The SS-Kriegsberichter-Kompanie ("SS War Reporter Company") was formed in January 1940 with four platoons of war correspondents and their support staff. The platoons were able to operate independently of each other, each equipped with still and movie cameras to enable units to visually document the actions of Waffen-SS men in combat.

The company came under the command of ex-Allgemeine-SS commander Günter d'Alquen who commanded the unit throughout its existence. One platoon was attached to each of the four Waffen-SS combat formations. These platoons were attached to their respective formations throughout the campaigns during the Battle of France and the invasion of Yugoslavia. By August 1941, the number of Waffen-SS formations had increased, and so the SS-Kriegsberichter-Kompanie increased in size as well, becoming the SS-Kriegsberichter-Abteilung (battalion).
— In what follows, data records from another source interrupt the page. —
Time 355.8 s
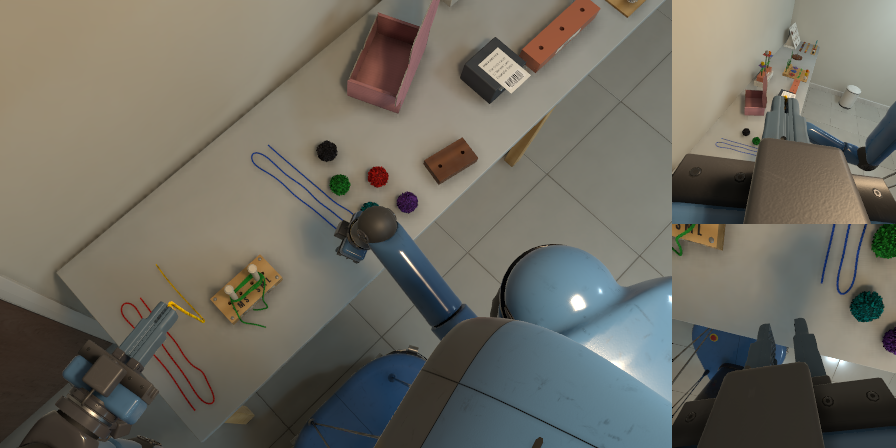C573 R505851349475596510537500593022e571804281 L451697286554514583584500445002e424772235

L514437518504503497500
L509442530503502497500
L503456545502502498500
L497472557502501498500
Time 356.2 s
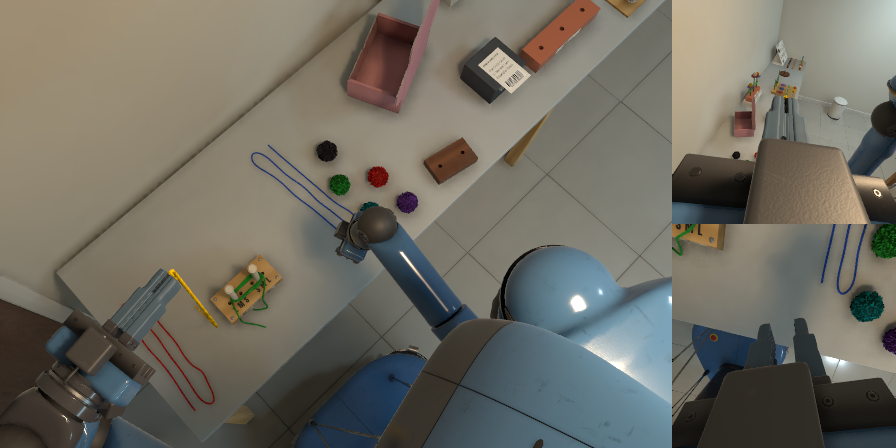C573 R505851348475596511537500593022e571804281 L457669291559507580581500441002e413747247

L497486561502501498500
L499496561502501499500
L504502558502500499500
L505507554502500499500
As the number of SS combat-formations increased, so did the number of correspondents required. In December 1943, the unit reached regimental size and received the name SS-Standarte "Kurt Eggers". The honorary title referred to Kurt Eggers, SS war correspondent and editor of the SS magazine Das Schwarze Korps, who had been killed earlier in the year while reporting on the SS Division Wiking during the Third Battle of Kharkov.
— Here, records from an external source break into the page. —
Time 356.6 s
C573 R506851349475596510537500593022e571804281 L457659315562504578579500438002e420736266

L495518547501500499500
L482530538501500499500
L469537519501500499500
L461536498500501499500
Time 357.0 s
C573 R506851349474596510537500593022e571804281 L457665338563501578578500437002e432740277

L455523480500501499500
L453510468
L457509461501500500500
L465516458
A number of foreign Waffen-SS volunteers became Kurt Eggers photographers, movie cameramen, writers, broadcasters and recorders, and most were multilingual. Several formations within the Standarte were formed to gather information for occupied or allied countries, and these sub-units were generally staffed by volunteers of the relevant nationality. At least one American, Martin James Monti, several Britons, and a New Zealander served with the Standarte in the course of World War II. "Three English volunteers are known to have served in this unit, Railton Freeman (aka Royston and Metcalfe), who was sentenced to ten years' imprisonment after the War, Dennis John Leister (aka Beckwith) and Francis Paul Maton (aka Wood) as well as one from New Zealand: Roy Nicholias Courlander (aka Regan). After the war, Leister, Matton, and Courlander were all court-martialled for aiding the enemy. Leister was sentenced to three years in prison, Matton to 10 years in prison, and Courlander to 15 years in prison, which was reduced to nine years on appeal. Monti was court-martialed for stealing a plane in order to defect, but before being charged with treason in a civilian court. He pleaded guilty and was sentenced to 25 years in prison.